Prove: In $\mathbb{Z}$, m ~ n iff $|m|=|n|$

Question

Prof. Pinter's "A Book of Abstract Algebra" presents this exercise:

Prove that each of the following is an equivalence relation on the indicated set. Then describe the partition associated with that equivalence relation.

In $\mathbb{Z}$, m ~ n iff $|m|=|n|$.

Here's my attempt at the proof.

Given:

...---(-2)--(-1)---0---1---2---...

$A_{-2}=2\\ A_{-1}=1\\ A_{0}=0\\ A_{1}=1\\ A_{2}=2$

Observe that $A_{-2} \sim A_2$ and $A_{-1} \sim A_1$.

For $n \in \mathbb{Z}$, excluding $0$, $A_{-n} \sim A_n$.

$A_2 \cup A_1 \cup ...=A$ $A_2 \cap A_1 ...=\emptyset$

Is this a valid proof?

Answer 1

Certainly $|m|=|m|$. If $|m|=|n|$ then $|n|=|m|$ by the reflexive property of $=$. Finally, if $|m|=|n|$ and $|n|=|p|$ then we have $|m|=|p|$ because $=$ is transitive.

Since $|-n|=|n|$ we have $-n\sim n$. If $m\neq n$ and $m\neq -n$, then $|m|\neq |n|$ so $m\not\sim n$ (this last observation is not a proof, it is only a claim).

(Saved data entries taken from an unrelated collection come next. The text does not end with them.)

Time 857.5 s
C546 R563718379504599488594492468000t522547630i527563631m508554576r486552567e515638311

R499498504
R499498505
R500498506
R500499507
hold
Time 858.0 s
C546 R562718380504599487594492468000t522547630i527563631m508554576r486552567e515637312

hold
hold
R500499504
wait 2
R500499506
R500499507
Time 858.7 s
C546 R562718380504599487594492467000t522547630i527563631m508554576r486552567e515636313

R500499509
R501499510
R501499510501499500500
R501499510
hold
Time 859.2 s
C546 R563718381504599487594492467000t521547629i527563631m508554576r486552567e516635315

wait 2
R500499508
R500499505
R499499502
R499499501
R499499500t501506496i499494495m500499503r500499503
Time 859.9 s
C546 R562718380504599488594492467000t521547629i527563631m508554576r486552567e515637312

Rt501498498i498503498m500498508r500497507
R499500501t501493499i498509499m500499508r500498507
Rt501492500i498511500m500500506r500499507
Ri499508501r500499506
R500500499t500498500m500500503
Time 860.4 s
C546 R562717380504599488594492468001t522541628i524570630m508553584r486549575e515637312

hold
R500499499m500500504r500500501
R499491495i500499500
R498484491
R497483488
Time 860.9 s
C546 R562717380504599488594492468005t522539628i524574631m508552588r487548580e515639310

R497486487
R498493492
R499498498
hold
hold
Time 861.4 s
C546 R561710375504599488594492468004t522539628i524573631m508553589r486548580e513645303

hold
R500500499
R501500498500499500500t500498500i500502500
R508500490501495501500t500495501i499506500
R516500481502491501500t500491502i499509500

This is in line with what you were trying to do.

This is sort of a "technical" thing to prove and you could lose sight of what are you trying to show when you go through the proof. Equivalence relations are marvelous things (one use being the decomposition of an arbitray function on a set).

Answer 2

Let $X$ be a set and $\sim$ a relation amongst the elements of $X$. Then $\sim$ is an equivalence relation if $\sim$ is symmetric, reflexive and transitive.

Symmetric: $ x \sim y \Rightarrow y \sim x$

Reflexive: $\ x \sim x$

Transitive: $\ x \sim y, y \sim z \Rightarrow x \sim z$.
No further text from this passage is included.